Those of you who might be normal, sorry. Somehow the 20-page MIS paper I’ve got hanging over my head has put me in the mood to write an entry that’s technical and nerdy. If you’re reading – thanks a lot, Dr. Yen. Is technical and nerdy better than nothing? Probably not. But here it is. Maybe I’ll write something interesting… next month?
When I order something or register with a website, I normally do not want to hear from them ever again. Did you send me what I bought? Can I login when I want to read something? Ok then, thanks, have a nice life. When they do email me, as even the more trustworthy companies insist on doing once every 4 hours or so, it makes me mad. Usually the first thing I will say at the sight of another “$10 off your next $3000 order” message is the name of the offending company, followed or preceded by a gentle expletive of some sort. In this sense, I am no different than your general garden variety nerd.
Not lately. Lately, I’ve been trying to teach my computer the meaning of “spam.” As such, I’d love to get some emails about political commentary or upcoming sales or general developments at websites I enjoy. I spent half an hour yesterday subscribing to the mailing list for each of my favorite bands and news sources. Why? Because that would be something to train my computer to like, versus the billions of true garbage messages I get about transexuals and poodles and transexual poodles.
Is anyone here familiar with Bayesian logic? Yeah, that’s what I figured. Apparently it’s fairly effective as an email categorizing technology. You set up a handy program to classify your email on its way to your inbox, and then you create a filter in whatever (Eudora, Outlook, et al) you use for reading mail. The classification program keeps track of every message it processes, and a browser-based interface lets you categorize new messages so it knows which ones are good and which are bad. Meanwhile, the filter in your email client shoves the ‘bad’ messages into a junk box or straight to the trash. Doesn’t that sound nice?
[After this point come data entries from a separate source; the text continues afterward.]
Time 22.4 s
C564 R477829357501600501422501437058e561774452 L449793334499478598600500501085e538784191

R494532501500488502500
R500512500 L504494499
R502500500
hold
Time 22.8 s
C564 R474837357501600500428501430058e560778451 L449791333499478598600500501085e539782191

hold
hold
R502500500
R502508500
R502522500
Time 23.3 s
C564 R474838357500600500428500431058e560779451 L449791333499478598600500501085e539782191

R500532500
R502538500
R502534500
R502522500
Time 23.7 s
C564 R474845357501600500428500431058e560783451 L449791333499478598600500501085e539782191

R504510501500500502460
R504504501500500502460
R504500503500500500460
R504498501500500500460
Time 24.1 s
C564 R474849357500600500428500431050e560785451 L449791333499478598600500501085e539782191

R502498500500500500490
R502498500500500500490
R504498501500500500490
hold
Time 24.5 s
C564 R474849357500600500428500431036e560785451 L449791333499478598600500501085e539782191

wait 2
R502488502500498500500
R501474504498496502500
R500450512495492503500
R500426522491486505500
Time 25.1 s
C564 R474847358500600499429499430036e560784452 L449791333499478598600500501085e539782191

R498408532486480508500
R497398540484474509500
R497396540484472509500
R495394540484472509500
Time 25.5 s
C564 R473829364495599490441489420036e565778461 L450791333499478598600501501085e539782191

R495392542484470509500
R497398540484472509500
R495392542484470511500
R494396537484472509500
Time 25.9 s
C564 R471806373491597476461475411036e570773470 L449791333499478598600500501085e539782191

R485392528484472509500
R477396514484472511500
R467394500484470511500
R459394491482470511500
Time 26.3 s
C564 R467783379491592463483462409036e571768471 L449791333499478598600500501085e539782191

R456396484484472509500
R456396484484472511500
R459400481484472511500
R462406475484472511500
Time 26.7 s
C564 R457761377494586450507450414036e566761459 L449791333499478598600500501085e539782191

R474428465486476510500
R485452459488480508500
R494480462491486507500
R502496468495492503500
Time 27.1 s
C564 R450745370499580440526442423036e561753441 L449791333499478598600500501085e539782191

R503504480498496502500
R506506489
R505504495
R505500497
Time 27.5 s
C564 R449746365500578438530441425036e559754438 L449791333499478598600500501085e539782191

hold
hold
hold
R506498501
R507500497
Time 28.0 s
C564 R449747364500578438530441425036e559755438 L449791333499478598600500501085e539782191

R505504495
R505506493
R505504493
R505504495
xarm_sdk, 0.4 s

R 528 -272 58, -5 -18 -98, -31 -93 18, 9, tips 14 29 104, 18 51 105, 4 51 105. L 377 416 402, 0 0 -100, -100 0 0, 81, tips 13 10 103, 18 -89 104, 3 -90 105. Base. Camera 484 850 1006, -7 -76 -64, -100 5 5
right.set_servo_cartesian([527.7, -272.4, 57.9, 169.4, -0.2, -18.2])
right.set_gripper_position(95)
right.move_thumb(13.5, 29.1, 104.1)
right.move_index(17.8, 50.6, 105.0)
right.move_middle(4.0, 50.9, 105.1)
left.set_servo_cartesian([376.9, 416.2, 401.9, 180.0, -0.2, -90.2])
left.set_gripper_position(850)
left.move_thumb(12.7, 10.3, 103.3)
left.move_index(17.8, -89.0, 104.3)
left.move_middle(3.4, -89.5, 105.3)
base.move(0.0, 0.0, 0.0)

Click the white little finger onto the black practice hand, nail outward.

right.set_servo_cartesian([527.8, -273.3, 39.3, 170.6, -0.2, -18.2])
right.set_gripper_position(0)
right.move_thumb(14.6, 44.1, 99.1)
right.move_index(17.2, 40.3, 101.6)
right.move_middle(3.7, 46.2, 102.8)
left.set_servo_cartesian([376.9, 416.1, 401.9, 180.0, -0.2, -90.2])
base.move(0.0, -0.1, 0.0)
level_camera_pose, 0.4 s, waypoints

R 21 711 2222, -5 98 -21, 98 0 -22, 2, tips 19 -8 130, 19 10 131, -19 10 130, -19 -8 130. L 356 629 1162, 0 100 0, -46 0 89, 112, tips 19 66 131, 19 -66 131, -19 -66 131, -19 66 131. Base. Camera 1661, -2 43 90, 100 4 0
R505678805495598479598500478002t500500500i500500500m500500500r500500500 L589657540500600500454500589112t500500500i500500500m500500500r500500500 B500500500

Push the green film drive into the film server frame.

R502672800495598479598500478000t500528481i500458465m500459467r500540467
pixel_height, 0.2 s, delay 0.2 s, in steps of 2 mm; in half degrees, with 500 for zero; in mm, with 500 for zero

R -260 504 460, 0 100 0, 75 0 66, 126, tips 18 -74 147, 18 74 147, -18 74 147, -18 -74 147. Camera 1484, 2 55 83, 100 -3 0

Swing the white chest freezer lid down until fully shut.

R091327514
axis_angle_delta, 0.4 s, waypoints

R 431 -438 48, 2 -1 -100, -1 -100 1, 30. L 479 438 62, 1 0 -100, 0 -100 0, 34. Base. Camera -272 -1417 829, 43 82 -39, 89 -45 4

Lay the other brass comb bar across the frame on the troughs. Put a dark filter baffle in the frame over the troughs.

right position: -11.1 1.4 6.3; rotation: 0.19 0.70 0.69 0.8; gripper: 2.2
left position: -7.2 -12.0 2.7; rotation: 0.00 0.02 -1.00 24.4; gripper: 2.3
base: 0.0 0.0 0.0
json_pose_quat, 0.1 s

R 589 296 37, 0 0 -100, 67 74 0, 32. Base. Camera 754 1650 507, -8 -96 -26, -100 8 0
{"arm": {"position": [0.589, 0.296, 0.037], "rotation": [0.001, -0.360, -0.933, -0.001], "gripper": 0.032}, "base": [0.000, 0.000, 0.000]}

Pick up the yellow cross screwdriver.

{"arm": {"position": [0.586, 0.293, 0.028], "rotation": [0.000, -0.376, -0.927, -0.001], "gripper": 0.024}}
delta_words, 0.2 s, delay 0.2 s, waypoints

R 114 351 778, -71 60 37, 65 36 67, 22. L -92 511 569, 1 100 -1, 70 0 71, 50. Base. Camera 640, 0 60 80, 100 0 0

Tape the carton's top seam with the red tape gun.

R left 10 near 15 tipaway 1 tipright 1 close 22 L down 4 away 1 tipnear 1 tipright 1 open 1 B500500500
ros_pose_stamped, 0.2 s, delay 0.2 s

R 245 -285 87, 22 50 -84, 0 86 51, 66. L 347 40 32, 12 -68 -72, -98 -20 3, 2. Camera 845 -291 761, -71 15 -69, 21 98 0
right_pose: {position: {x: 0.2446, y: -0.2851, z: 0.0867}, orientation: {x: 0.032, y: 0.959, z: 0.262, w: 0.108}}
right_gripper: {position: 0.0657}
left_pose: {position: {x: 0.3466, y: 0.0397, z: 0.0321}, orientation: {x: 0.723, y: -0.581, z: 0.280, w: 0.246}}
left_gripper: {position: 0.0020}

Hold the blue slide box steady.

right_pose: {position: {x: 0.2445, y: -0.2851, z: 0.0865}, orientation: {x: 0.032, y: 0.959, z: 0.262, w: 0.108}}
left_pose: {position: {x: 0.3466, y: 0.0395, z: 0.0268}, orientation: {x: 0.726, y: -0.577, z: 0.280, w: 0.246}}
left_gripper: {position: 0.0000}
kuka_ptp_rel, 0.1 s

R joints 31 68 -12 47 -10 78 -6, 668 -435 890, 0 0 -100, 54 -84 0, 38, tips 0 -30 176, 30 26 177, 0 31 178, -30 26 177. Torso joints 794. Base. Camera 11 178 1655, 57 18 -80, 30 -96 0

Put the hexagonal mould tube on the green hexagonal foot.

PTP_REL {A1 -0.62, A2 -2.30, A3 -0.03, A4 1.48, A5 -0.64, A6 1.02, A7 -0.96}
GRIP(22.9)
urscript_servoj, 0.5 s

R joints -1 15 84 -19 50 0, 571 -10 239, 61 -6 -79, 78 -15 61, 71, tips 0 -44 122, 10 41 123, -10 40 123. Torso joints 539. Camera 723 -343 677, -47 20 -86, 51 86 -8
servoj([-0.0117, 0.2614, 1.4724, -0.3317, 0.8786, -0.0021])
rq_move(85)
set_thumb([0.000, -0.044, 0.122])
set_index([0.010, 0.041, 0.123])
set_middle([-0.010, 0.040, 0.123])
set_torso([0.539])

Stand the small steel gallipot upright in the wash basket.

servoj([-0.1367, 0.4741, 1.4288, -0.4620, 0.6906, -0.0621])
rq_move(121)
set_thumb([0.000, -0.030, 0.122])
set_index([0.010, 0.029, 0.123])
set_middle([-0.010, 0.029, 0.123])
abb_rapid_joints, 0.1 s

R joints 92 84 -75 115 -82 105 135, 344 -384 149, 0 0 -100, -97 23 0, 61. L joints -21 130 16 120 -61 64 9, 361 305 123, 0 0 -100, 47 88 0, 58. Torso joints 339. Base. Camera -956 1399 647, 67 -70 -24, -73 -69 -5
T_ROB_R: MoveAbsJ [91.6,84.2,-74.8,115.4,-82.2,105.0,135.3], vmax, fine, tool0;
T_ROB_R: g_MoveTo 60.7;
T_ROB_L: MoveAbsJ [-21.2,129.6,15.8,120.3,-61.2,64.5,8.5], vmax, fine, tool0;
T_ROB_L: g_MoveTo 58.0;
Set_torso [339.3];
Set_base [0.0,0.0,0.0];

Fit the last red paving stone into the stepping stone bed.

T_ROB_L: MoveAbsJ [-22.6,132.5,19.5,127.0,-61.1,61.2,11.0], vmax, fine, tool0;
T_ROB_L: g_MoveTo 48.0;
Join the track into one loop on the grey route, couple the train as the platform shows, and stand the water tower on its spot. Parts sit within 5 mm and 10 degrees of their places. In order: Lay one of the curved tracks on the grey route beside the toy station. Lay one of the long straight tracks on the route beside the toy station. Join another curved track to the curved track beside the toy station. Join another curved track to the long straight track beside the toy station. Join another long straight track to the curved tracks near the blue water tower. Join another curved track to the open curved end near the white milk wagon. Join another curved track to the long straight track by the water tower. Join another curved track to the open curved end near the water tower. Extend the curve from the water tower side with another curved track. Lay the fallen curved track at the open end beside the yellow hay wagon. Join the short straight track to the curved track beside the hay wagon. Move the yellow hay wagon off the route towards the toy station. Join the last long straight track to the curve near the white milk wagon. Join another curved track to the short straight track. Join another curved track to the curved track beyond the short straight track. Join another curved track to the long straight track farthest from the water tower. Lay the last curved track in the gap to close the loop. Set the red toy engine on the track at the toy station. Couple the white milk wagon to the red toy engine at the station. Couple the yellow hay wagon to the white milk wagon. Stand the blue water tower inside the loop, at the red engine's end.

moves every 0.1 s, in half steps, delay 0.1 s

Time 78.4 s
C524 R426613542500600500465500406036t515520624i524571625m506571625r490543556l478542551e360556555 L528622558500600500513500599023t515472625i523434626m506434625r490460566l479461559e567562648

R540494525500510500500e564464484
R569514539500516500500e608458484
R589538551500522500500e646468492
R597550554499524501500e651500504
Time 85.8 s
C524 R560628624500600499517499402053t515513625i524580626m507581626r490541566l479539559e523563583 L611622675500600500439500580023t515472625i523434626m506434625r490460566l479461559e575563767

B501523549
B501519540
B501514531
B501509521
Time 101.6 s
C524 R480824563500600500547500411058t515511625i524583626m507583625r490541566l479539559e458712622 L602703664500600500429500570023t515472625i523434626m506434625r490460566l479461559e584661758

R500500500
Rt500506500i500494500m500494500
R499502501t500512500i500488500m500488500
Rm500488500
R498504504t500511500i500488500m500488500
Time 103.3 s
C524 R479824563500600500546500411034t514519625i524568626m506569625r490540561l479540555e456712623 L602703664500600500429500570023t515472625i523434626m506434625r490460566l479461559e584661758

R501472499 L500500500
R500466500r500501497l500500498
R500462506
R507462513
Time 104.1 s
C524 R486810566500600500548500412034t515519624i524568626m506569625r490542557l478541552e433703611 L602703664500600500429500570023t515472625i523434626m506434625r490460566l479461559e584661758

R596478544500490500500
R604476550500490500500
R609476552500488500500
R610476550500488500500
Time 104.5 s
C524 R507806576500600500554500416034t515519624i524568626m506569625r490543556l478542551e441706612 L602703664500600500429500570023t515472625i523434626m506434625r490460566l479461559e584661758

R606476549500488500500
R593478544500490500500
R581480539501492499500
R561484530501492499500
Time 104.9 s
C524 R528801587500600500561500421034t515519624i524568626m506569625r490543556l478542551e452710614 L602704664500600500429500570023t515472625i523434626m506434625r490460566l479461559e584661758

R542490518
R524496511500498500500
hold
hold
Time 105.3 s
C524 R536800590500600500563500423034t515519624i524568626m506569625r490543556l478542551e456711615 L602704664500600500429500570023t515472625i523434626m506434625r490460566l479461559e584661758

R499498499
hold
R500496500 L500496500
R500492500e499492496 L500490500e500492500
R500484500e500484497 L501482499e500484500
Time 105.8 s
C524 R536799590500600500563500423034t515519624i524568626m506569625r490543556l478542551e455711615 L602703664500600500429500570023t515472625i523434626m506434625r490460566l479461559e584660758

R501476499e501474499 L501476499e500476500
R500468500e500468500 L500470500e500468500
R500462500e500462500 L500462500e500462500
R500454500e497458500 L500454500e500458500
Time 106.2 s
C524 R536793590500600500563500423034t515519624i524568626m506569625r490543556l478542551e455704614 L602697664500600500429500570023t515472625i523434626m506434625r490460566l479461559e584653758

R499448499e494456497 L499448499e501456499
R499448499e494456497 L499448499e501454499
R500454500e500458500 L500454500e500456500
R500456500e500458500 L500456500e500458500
It is pretty nice, and I’m going to use it right this time around. See, when I originally set up iamthathero.com I was glad to finally have a .com site. I put my new email address on every page, and never thought twice – or even once, to be honest – about the fact that dirty, stupid, inconsiderate people (‘spammers’) make a living by selling email addresses to other dirty, stupid, inconsiderate people (‘other spammers’). And they have automated scripts that exist for the sole purpose of pulling email addresses off of websites. As a result, I was soon getting roughly 1,000 junk emails to every .6 real ones.
A close friend and superior nerd set up SpamBayes on my laptop, and I was on my way to enjoying trash-free email browsing. Or so I thought. As it turns out, SpamBayes develops a deep identity crisis when you classify several hundred emails a day as “spam” and one email every few weeks as “ham” (a simple but amazingly confusing slang term for good email). But that’s what I did, and instead of spending the summer sifting through metric tons of junk email I spent the summer sifting through metric tons of junk email and then telling SpamBayes that each one was junk. Don’t do that.
I’ve just started using SpamBayes on my new computer, and when it correctly classifies a message as spam I just discard it. Because why mess with its database when it’s getting the categorization right? If you get a lot of junk mail and are nerdy enough to try and fix it, check out spambayes.org for the free software and better explanation. While you’re at it, search the web for ‘spam trap’ to find articles and tricks for killing spam robots that visit your own site. Oh, and if you know someone who sends mass unsolicited emails for a living, kick them in the teeth.